“Hmm… maaf
tapi kamu sudah salah paham!” KiKi hari itu dengan berat hati melangkahkan
kaki ke panti, berharap dapat menemukan jalan keluar dari masalah yang
mengganggunya akhir-akhir ini.
JunHyung menatap KiKi dengan penuh tanda tanya.”Salah paham?
Mengenai apa?”
KiKi yang tadinya menunduk saat meminta maaf , mendongakkan
kepala melihat reaksi JunHyung. “Hmm… mengenai pernyataan ngawur yang dibilang Furukawa 3 hari yang lalu,
aku…benar-benar minta maaf nggak langsung men-clear kannya.”
“Ooh... mengenai itu…” JunHyung tersenyum kecil,” Salah
paham yah?? Hmm… apa kamu berfikir aku menyukaimu?”
KiKi terbelalak mendengar perkataan Junhyung,”Ja-jadi…
reaksi waktu itu…?”
JunHyung tertawa, ini untuk pertama kalinya KiKi melihat
ekspresi ini. Dia sedikit terkejut, JunHyung tertawa seperti baru mendengar sebuah lelucon.

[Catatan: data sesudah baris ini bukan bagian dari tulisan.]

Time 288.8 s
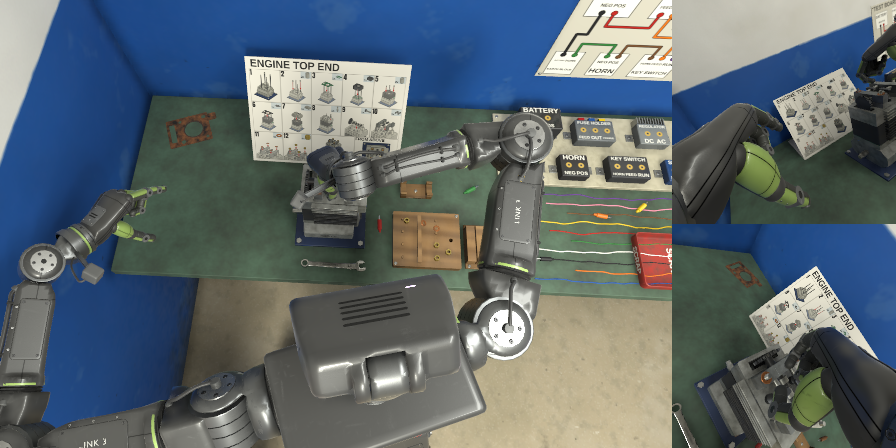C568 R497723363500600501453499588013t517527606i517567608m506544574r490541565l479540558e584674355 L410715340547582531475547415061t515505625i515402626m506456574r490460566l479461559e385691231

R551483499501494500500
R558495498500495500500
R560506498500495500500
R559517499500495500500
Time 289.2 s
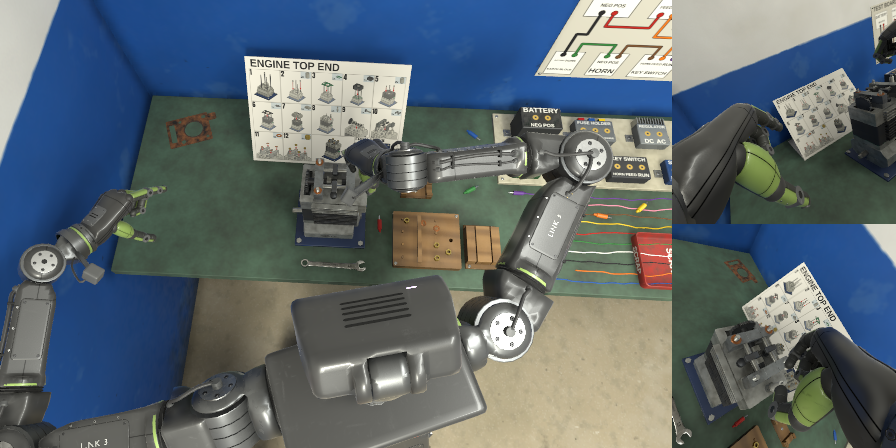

“Ehem..ehem… maaf… jadi sampai dimana kita tadi?”
KiKi masih terkejut, dipandanginya JunHyung seperti orang
asing yang aneh.
“Hei!!” JunHyung mengembalikan kesadaran KiKi, KiKi tersadar
layaknya orang yang baru ketiduran.
“Ah! Yah… ja- jadi kamu sebenarnya?”
“Hehe…Gomen..gomen…
aku nggak sengaja mendengar pembicaraan kalian.”
Kali ini KiKi benar-benar tersentak ,” Eiiiiiih!!!!
Pembicaran yang mana?”
JunHyung masih cekikikan, didekatinya KiKi lalu dengan
santai dia membisikkan sesuatu,”Kamu su-ka ama Yuki… desu yo?”
KiKi melotot, dipandanginya JunHyung dengan tatapan tak
percaya. JunHyung menjulurkan lidah tengil. KiKi nggak pernah menyangka, kalau
JunHyung ternyata Cuma akting?! Rasa
bersalahnya yang tadinya melekat begitu besar langsung meluap seketika.
“Lalu apa maksud dari tingkah menyebalkanmu waktu itu?!”
Suara KiKi meninggi, Junhyung terbelalak.
“Ano… aku mau ngetes reaksi Yuki aja sih sebenarnya, kenapa
dia harus bo’ong, padahal aku lihat sendiri kalau dia juga nguping.” KiKi
melihat JunHYung dengan tatapan penuh tanda tanya.
“Ok… jadi… aku nggak sengaja lewat waktu itu, sebenarnya aku
nggak ada niat nguping, tapi… aku lihat Yuki mengendap-endap dibalik pohon
tempat kalian bisik-bisik…hmm waktu mau mendekat, aku dengar Wulan teriak kalau
kamu suka ama Yuki.”
KiKi merasa benar-benar sudah dipermainkan, “Ka-kalian
benar-benar nyebelin!!!!” KiKi menatap marah JunHyung dan dengan kesal dia
pergi meninggalkannya, tapi belum jauh dia pergi dia kembali lagi,”Kalau Wulan
sampai MATI! Itu semua karena KAMU! Oh… nggak ..itu karena KALIAN!!!” Furukawa yang baru saja
menampakkan diri ikut kena semprot KiKi, dia melongo nggak mengerti. Di
tatapnya JunHYung yang seperti baru kena hentakan dahsyat, kaku. KiKi menatap
kedua laki-laki yang berdiri penuh tanda tanya di hadapannya, matanya melotot
marah. Lalu tanpa berkata apa-apa dia pun pergi.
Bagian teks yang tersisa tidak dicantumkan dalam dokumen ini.